F5 initially took the packet-based path, but simultaneously started addressing the root problem—making an intelligent solution that also delivers high performance. The result is the F5 TMOS architecture, a collection of real-time features and functions, purpose-built and designed as a full-proxy solution with the power and performance required in today’s network infrastructure.
To understand just how unique and powerful TMOS is, it is important to look closely at the history of these Application Delivery Networking devices, and the dilemma between speed and intelligence with packet-based and proxy-based solutions.
A network device with a packet-based (or packet-by-packet) design is located in the middle of a stream of communications, but is not an endpoint for those communications; it just passes the packets through. Often a device that operates on a packet-by-packet basis does have some knowledge of the protocols flowing through it, but is far from being a real protocol endpoint. The speed of these devices is primarily based on not having to understand the entire protocol stack, short-cutting the amount of work needed to handle traffic. For example, with TCP/IP, this type of device might only understand the protocols well enough to rewrite the IP addresses and TCP ports; only about half of the entire stack.

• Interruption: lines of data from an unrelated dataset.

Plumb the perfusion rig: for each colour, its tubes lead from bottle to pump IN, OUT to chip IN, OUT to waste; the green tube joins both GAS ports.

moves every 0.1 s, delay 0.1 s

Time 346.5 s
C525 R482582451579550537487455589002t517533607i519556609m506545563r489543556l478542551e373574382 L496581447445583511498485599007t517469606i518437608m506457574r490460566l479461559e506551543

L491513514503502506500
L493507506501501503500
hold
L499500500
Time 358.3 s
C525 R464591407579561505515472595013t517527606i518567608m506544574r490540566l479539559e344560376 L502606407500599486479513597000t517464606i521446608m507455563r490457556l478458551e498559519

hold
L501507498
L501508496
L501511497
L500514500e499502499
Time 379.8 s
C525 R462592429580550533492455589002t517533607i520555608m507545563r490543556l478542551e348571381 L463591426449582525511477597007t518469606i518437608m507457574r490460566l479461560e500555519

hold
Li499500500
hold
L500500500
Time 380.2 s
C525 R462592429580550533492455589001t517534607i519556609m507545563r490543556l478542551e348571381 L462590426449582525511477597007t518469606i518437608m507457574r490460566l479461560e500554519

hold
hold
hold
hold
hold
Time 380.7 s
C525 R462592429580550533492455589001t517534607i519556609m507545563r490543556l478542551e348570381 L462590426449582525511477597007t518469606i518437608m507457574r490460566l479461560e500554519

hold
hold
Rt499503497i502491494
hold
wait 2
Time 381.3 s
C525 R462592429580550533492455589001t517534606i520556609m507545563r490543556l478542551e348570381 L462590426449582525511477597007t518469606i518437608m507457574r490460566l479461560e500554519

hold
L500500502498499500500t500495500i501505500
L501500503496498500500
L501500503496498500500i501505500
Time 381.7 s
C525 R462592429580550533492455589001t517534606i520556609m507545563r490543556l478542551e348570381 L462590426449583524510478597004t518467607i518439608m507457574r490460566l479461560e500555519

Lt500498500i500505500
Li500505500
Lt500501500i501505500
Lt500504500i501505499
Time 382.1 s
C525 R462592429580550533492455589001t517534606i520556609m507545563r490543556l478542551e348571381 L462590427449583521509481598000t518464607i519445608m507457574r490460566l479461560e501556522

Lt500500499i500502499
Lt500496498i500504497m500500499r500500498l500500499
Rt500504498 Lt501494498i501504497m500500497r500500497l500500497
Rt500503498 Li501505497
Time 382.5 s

As networks became more complex and the need for intelligence increased, more advanced packet-based designs began to emerge (including the BIG-IP products from F5). These devices knew TCP/IP well enough to understand both TCP connection setup and teardown, modify TCP/IP headers, and even insert data into TCP streams. Because these systems could insert data into TCP streams and modify the content of the stream, they also had to rewrite the TCP sequence (SEQ) and acknowledgment (ACK) values for packets going back and forth from the client and server. F5’s BIG-IP products understood TCP/IP and HTTP well enough to identify individual HTTP requests and could send different requests to different servers, reusing connections the BIG-IP device already had open.
While all of this is possible using a very sophisticated packet-by-packet architecture (BIG-IP devices are some of the most sophisticated of such designs to date), it required a very complex state tracking engine to understand the TCP/IP and HTTP protocols well enough to rewrite header contents, insert data, and maintain its own connections to clients and servers.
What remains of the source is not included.